The OSCE election-monitoring station in Chisinau (OSCE) June 1, 2007 (RFE/RL) -- Moldovan voters go to the polls in local elections on June 3. Some 2.5 million voters are eligible to elect some 900 mayors and 12,000 local councilors.


As in previous elections, voting will not take place in Moldova's breakaway region of Transdniester, which de facto has not been under the control of the Moldovan authorities since 1992. The vote is a midterm electoral test for the ruling Communists, who won the general election in 2005. The big prize in the poll is the capital, Chisinau, where the Communist candidate is seen as a favorite to win the post of mayor for the first time, although not from the first round. A runoff will take place on June 17 in constituencies where no candidate has obtained an absolute majority on Sunday.


RFE/RL correspondent Eugen Tomiuc interviewed Ambassador Dieter Boden, the head of the monitoring mission of the Organization for Security and Cooperation in Europe (OSCE).


RFE/RL: It looks like there is a high level of interest on the side of the OSCE and its Office for Democratic Institutions and Human Rights (ODIHR) toward Moldova's local elections. To what extent is the OSCE/ODIHR involved in the monitoring process?


Dieter Boden: This is a major effort that is being undertaken by ODIHR and OSCE. We are fielding at this moment 185 observers over the whole country for the election day. We have a core-team mission of another 15 that has been working here for five weeks here in Chisinau, so altogether there will be a staff of almost 200. In it you also have representatives of embassies and international organizations that have asked to put at our disposal a couple of observers, mostly here, from embassies and organizations in Chisinau, but also from [Romania's capital] Bucharest, for example. So I would say it's a major effort.


RFE/RL: What is the main role of the OSCE monitoring mission in the election?


Boden: It is many-fold. Of course, we tried as much as possible to follow up on the pre-election campaign, so for that purpose we have fielded 12 people as of the beginning of May in six different regions of Moldova, plus 14 here in Chisinau, because for us the election operation is not a one-day operation. It is a process that goes from the election campaign over election day, and also the counting and publication of results, the tabulation, and so on. So we try to follow up on all of this in order to have real, substantive, and solid assessment afterward.


RFE/RL: Have you noticed any irregularities or registered any complaints about how the campaign has been conducted?


Boden: We have registered a couple of things, and we have tried to put them into two interim reports that ODIHR has issued, the last of which came out a couple of days ago.


An OSCE monitor checks a Moldovan newspaper on June 1 (OSCE)

And of course there are a couple of shortcomings that we have listed apart from saying that, overall, the election is proceeding in an orderly manner.
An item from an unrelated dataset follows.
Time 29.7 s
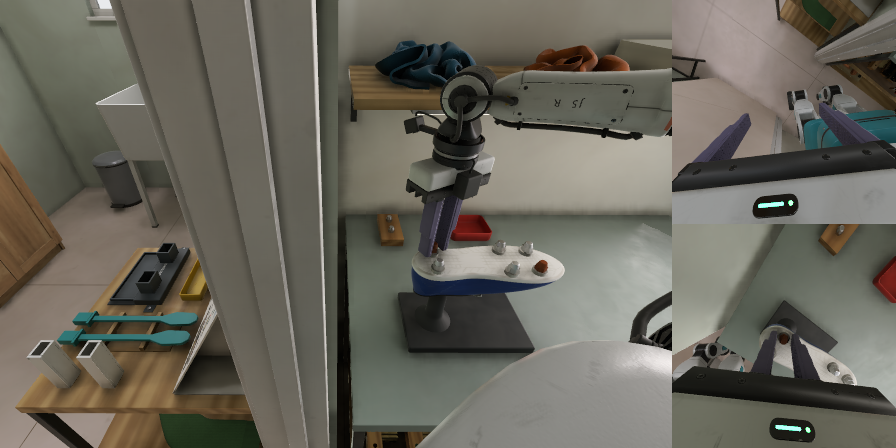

There are a couple of things that give rise to concern, notably, for example, instances of intimidation of some candidates, specific cases, with names and places that we have listed. Another area that gives rise to certain concern is the media [coverage], where we think, again, on the basis of solid monitoring that we have done here in the mission, that not every time the principles of pluralism have been observed. So these are, for example, two things that have been mentioned in a critical way.


RFE/RL: What recommendations would the OSCE monitoring mission want to make to both the Moldovan voters and authorities for the vote?


Boden: Our recommendation would be that those well-known rules valid for the voting process should be observed. It begins with secrecy of voting. It has also elements of uniformed police not appearing in polling stations unless they are invited by the head of the polling station, things which in the past have not always been in perfect order.


So I think our team has been solidly briefed on these matters. We have experienced people, and so I think we'll just have a close look on these well-known principles of voting. And I hope they will be observed. The Moldovans have made a major effort also in terms of training of their staff. So I've always said, their interest and our interest in making these elections an example of free and fair elections coincide.